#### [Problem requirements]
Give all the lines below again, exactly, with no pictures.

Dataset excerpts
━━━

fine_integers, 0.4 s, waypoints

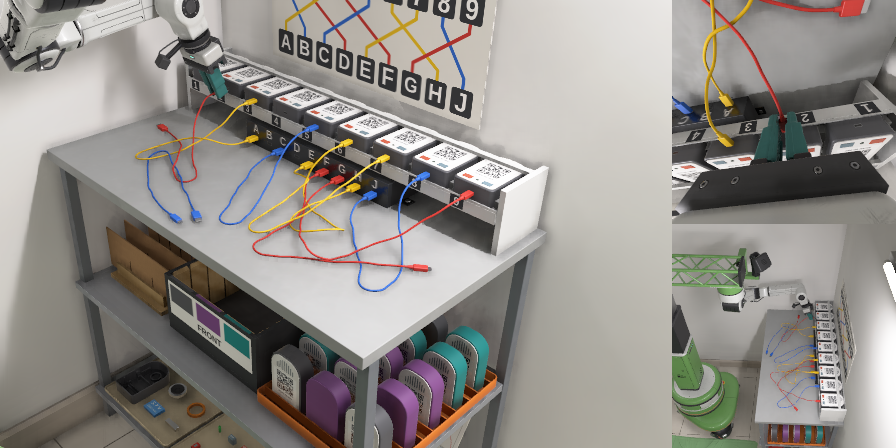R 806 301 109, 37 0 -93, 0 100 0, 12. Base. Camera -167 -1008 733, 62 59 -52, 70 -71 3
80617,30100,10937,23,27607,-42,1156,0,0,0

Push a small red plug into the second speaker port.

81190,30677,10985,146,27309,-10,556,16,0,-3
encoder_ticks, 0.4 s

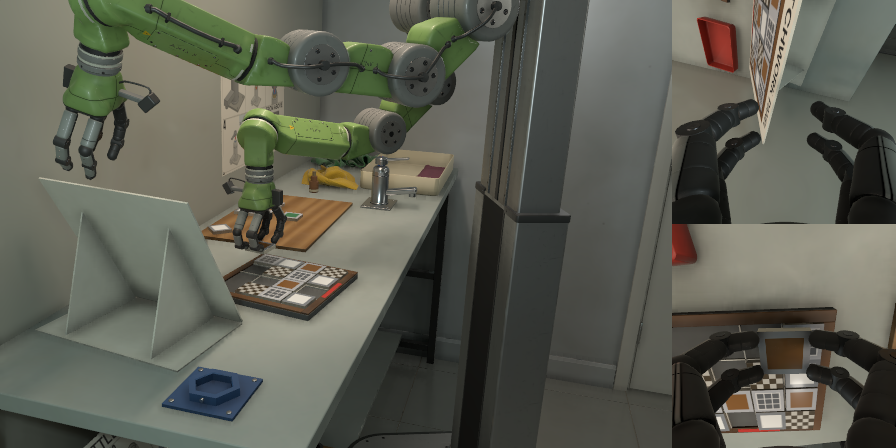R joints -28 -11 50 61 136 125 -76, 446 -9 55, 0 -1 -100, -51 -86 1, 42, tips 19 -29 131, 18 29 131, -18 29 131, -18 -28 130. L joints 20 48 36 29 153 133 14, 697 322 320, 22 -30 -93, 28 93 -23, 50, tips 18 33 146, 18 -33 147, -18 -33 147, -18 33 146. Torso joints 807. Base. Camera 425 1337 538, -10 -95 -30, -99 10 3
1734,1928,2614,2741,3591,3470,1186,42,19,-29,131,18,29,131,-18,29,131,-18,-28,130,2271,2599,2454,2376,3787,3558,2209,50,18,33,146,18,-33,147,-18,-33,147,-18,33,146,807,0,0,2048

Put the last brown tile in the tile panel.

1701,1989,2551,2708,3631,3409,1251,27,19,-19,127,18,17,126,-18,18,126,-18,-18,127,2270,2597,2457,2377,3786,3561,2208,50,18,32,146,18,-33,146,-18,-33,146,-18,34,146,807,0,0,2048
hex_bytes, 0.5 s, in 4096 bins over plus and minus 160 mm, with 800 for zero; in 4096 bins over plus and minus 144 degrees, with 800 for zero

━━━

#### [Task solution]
fine_integers, 0.4 s, waypoints

R 806 301 109, 37 0 -93, 0 100 0, 12. Base. Camera -167 -1008 733, 62 59 -52, 70 -71 3
80617,30100,10937,23,27607,-42,1156,0,0,0

Push a small red plug into the second speaker port.

81190,30677,10985,146,27309,-10,556,16,0,-3
encoder_ticks, 0.4 s

R joints -28 -11 50 61 136 125 -76, 446 -9 55, 0 -1 -100, -51 -86 1, 42, tips 19 -29 131, 18 29 131, -18 29 131, -18 -28 130. L joints 20 48 36 29 153 133 14, 697 322 320, 22 -30 -93, 28 93 -23, 50, tips 18 33 146, 18 -33 147, -18 -33 147, -18 33 146. Torso joints 807. Base. Camera 425 1337 538, -10 -95 -30, -99 10 3
1734,1928,2614,2741,3591,3470,1186,42,19,-29,131,18,29,131,-18,29,131,-18,-28,130,2271,2599,2454,2376,3787,3558,2209,50,18,33,146,18,-33,147,-18,-33,147,-18,33,146,807,0,0,2048

Put the last brown tile in the tile panel.

1701,1989,2551,2708,3631,3409,1251,27,19,-19,127,18,17,126,-18,18,126,-18,-18,127,2270,2597,2457,2377,3786,3561,2208,50,18,32,146,18,-33,146,-18,-33,146,-18,34,146,807,0,0,2048
hex_bytes, 0.5 s, in 4096 bins over plus and minus 160 mm, with 800 for zero; in 4096 bins over plus and minus 144 degrees, with 800 for zero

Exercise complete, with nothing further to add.